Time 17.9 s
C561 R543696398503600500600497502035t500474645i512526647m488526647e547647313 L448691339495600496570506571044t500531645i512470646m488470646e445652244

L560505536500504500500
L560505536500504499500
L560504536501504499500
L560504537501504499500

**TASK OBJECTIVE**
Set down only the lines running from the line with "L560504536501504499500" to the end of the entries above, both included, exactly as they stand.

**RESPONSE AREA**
L560504536501504499500
L560504537501504499500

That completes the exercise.